The p-value plays a crucial role in hypothesis testing, as it helps quantify the evidence against the null hypothesis. It provides the probability of observing the test results under the assumption that the null hypothesis is true.
A smaller p-value indicates stronger evidence in favor of the alternative hypothesis. In decision-making, we compare the p-value to a chosen significance level (usually \(0.05\)):

• If \(\text{p-value} < 0.05\), we reject the null hypothesis.
• If \(\text{p-value} \geq 0.05\), we fail to reject the null hypothesis.

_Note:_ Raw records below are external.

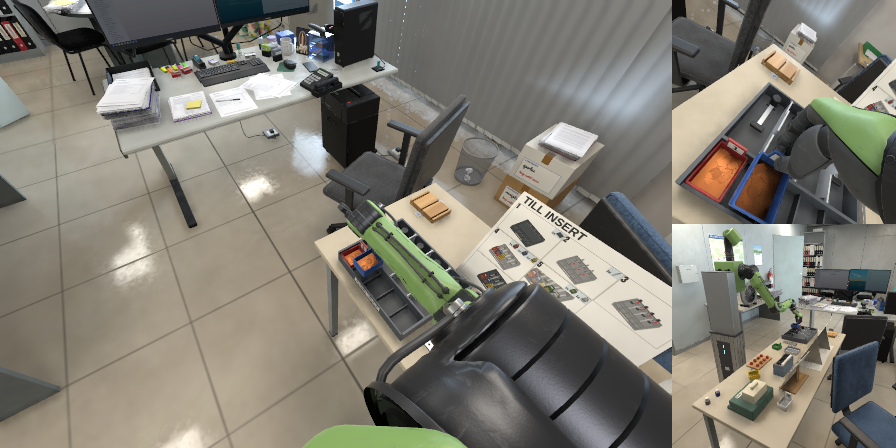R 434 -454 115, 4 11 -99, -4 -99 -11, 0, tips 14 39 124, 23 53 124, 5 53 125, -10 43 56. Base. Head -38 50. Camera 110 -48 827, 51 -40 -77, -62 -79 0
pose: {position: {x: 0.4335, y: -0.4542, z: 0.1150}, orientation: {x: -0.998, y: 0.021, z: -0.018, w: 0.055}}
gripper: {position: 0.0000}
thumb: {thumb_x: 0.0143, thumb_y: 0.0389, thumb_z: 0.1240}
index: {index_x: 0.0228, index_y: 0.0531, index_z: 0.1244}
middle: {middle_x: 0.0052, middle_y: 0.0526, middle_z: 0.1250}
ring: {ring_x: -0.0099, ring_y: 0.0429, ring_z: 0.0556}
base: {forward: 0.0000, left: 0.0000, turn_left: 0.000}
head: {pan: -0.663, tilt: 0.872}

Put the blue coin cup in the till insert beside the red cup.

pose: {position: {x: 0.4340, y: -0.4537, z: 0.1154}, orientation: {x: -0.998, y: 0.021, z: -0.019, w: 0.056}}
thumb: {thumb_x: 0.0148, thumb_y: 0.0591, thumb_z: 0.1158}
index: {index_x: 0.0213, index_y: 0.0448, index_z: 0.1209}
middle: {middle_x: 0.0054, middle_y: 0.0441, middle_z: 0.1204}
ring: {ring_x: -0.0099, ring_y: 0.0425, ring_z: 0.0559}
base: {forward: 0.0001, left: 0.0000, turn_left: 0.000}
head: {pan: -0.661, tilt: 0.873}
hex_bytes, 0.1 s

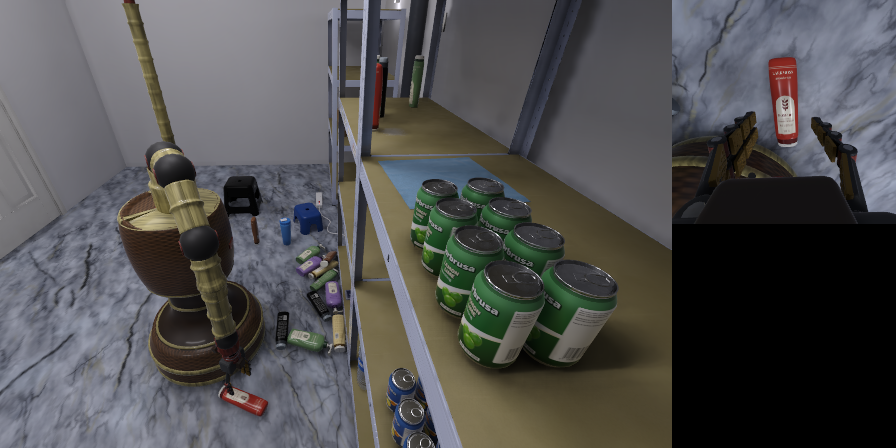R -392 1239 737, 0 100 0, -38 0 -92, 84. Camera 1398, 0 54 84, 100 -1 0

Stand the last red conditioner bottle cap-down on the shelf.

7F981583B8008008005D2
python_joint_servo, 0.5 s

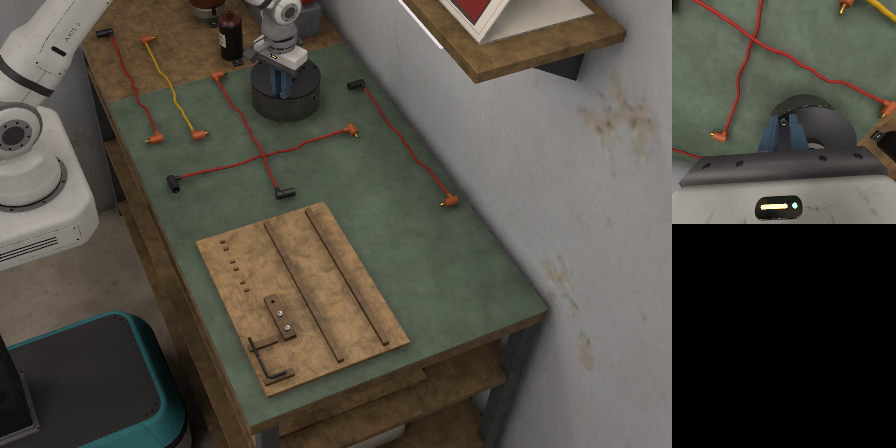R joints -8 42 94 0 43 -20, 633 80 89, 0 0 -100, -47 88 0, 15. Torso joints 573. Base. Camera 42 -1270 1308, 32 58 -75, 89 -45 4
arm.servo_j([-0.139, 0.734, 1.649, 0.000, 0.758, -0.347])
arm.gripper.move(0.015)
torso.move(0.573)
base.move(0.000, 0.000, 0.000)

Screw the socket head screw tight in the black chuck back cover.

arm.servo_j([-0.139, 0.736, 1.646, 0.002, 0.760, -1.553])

In this exercise, the p-value will help us determine if the difference between the surveyed and claimed proportions is statistically significant.

Test Statistic

The test statistic is a standard value we calculate from our sample data, which follows a certain distribution under the null hypothesis. For proportion tests, like in this exercise, we often use the Z-statistic, which tells us how far our sample proportion is from the assumed population proportion under the null hypothesis.
The formula for the Z-statistic in testing proportions is:

• \[ Z = \frac{\hat{p} - p_0}{\sqrt{\frac{p_0(1 - p_0)}{n}}} \]

where:

• \(\hat{p}\) is the sample proportion (\(0.46\) in this case).
• \(p_0\) is the population proportion under the null hypothesis (\(0.50\)).
• \(n\) is the sample size (1005).

Computing this will give us our test statistic, which we use to find our p-value.

Population Proportion

Population proportion is a parameter that indicates the fraction of the population that shares a certain characteristic. In hypothesis testing, we often compare the observed sample proportion (\(\hat{p}\)) with an expected population proportion (\(p\)) based on past claims or analysis.
In our example, the survey suggests that \(46\%\) of adult Americans are interested in car web access, while the hypothesized population proportion (from the null hypothesis) is \(50\%\).
Understanding and comparing these proportions through hypothesis tests helps in verifying claims about the population and provides insights into whether the observed sample accurately reflects the broader population trend.